Invasive ants are nothing new in the United States. Argentine and black ants arrived more than a hundred years ago, only to be displaced by fire ants in the 1930s. Since the early 2000s, though, crazy ants, utilizing a novel application of chemical warfare, have rapidly expanded their range and are now displacing their stinging cousins. Scientists have been concerned that they may be unstoppable.

But eight years ago, while studying crazy ants in Florida, ecologists Edward LeBrun and Rob Plowes discovered a vulnerability. Mysteriously, some of the ants were carrying a previously unknown species of pathogenic fungus in their abdomens. Later, they encountered the same fungus in tawny crazy ants in Texas.

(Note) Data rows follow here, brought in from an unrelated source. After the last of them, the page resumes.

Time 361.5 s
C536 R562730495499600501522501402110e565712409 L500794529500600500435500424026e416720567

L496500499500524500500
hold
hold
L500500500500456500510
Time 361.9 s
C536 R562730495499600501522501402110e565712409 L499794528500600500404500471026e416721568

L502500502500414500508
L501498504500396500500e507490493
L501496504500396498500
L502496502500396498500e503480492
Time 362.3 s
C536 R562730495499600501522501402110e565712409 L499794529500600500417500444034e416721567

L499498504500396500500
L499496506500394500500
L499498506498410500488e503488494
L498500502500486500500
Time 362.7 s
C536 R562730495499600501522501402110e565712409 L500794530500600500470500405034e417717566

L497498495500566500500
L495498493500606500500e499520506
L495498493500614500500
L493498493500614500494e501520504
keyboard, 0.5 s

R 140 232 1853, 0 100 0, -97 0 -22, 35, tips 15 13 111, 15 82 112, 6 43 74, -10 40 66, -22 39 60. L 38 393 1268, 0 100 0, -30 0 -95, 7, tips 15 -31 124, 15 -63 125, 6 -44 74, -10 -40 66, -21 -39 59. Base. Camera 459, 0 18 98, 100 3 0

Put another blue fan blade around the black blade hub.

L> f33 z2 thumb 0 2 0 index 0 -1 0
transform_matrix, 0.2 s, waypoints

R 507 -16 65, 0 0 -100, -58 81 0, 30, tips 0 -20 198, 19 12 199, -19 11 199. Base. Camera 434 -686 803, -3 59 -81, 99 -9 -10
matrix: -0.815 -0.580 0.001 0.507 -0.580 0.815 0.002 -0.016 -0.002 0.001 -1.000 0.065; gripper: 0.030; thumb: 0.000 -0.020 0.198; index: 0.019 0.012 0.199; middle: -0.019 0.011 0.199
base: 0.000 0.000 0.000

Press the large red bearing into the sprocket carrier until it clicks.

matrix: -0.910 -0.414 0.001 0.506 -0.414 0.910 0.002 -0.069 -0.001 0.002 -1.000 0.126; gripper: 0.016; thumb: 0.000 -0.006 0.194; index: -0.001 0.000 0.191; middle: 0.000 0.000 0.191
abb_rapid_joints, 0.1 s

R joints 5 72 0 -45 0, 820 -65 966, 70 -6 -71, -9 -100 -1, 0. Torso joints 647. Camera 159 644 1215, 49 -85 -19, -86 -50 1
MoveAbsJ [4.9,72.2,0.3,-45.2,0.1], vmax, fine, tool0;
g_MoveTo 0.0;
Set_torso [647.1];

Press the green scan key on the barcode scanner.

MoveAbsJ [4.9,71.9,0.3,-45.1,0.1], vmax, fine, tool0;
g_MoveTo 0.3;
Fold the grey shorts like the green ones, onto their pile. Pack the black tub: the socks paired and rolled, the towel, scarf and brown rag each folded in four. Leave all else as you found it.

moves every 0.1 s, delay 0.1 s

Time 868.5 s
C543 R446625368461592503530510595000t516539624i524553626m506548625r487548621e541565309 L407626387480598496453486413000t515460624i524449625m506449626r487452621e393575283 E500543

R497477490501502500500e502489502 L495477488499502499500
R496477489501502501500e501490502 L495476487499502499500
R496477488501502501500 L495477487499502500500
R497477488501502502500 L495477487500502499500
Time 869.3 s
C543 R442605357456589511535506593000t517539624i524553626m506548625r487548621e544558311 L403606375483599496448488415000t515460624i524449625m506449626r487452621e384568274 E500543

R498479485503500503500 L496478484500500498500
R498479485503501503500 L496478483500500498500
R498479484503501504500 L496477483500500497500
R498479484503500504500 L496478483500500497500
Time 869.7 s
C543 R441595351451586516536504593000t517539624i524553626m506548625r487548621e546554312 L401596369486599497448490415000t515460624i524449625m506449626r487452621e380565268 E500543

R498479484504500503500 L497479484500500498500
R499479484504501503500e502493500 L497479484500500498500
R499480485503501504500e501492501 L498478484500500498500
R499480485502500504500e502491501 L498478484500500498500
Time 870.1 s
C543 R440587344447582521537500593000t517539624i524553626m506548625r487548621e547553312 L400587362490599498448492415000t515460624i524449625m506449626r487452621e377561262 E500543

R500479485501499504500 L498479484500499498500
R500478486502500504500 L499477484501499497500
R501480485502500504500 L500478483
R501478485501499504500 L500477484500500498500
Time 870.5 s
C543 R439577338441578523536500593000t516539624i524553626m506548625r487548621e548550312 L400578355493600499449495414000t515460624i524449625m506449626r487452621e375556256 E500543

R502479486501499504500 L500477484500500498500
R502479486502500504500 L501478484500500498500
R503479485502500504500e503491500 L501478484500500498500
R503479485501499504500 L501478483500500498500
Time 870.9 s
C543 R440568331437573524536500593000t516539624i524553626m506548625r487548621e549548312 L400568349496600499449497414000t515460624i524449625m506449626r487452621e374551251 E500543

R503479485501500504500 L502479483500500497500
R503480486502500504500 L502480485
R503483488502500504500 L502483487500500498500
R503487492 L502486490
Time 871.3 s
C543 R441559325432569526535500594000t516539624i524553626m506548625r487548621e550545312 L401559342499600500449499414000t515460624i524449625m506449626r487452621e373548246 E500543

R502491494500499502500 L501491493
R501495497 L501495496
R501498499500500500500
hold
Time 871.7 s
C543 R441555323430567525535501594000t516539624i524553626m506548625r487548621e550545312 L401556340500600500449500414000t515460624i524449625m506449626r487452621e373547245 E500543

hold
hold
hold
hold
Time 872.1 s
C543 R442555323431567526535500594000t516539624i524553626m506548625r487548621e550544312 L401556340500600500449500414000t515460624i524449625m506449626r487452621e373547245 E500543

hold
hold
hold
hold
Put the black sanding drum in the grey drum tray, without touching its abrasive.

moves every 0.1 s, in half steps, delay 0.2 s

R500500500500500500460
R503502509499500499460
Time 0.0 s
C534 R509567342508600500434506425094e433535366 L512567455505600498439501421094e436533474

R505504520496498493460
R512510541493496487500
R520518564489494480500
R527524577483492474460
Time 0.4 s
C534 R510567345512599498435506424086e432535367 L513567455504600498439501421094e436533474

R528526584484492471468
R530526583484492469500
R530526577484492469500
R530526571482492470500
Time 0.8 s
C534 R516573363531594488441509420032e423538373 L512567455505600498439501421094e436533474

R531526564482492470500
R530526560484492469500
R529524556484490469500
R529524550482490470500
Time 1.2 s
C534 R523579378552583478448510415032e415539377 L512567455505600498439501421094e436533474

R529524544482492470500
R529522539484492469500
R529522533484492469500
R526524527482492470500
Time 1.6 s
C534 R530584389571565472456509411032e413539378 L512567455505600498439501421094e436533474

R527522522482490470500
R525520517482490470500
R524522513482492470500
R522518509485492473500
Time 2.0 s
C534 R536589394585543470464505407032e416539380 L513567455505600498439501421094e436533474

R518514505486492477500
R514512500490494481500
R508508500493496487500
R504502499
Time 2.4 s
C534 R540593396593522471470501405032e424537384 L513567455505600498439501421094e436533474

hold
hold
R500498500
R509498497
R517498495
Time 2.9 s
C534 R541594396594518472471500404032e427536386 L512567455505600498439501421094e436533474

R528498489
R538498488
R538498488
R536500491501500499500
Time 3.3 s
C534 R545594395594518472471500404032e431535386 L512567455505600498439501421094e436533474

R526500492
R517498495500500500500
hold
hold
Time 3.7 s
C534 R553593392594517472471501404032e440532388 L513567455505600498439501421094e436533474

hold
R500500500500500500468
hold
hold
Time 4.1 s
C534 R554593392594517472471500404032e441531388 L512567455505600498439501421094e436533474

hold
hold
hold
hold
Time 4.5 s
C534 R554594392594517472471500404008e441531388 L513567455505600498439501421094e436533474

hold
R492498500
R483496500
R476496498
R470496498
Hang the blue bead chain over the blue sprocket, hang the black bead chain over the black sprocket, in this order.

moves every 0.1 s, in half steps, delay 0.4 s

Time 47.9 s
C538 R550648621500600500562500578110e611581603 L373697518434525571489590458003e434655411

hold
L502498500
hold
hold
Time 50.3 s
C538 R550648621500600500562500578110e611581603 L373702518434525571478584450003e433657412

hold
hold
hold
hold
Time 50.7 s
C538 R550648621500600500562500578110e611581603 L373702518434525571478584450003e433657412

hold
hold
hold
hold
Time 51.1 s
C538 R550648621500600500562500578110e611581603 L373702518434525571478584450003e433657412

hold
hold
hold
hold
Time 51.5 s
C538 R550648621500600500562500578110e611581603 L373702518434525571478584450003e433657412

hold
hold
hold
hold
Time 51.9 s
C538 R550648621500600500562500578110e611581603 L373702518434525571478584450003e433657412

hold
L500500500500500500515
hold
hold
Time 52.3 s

After years of study, Lebrun, Plowes, Lawrence Gilbert of Brackenridge, and Melissa Jones, formerly of the Texas Parks and Wildlife Department, found that 62 percent of colonies that harbored the fungus eventually disappeared entirely. 

“You don’t expect a pathogen to lead to the extinction of a population,” Lebrun told UTNews. “An infected population normally goes through boom-and-bust cycles as the frequency of infection waxes and wanes.” But that wasn’t the only surprise. Lebrun and his team also discovered that the fungus did not seem to harm other ants or arthropods. 

In 2016, when a super colony of tawny crazy ants swarmed the Estero Llano Grande State Park in Weslaco, Lebrun got a call. “They had a crazy ant infestation, and it was apocalyptic—rivers of ants going up and down every tree,” LeBrun said. “I wasn’t really ready to start this as an experimental process, but it’s like, OK, let’s just give it a go.” Lebrun and his team planted fungus-infected ants in the colony and, today, the crazy ants have been eradicated from the park and native species are returning. After another successful eradication in Austin, the team plans to test their method this spring in other infested sites in Texas.

So, don’t worry, Texans. If a villainous horde of foreign arthropods is tormenting a neighborhood near you, there is an intrepid team of scientists—and a fungus—ready to defend you.

Lebrun and the team describe their work in a new study published in the journal, Proceedings of the National Academy of Sciences.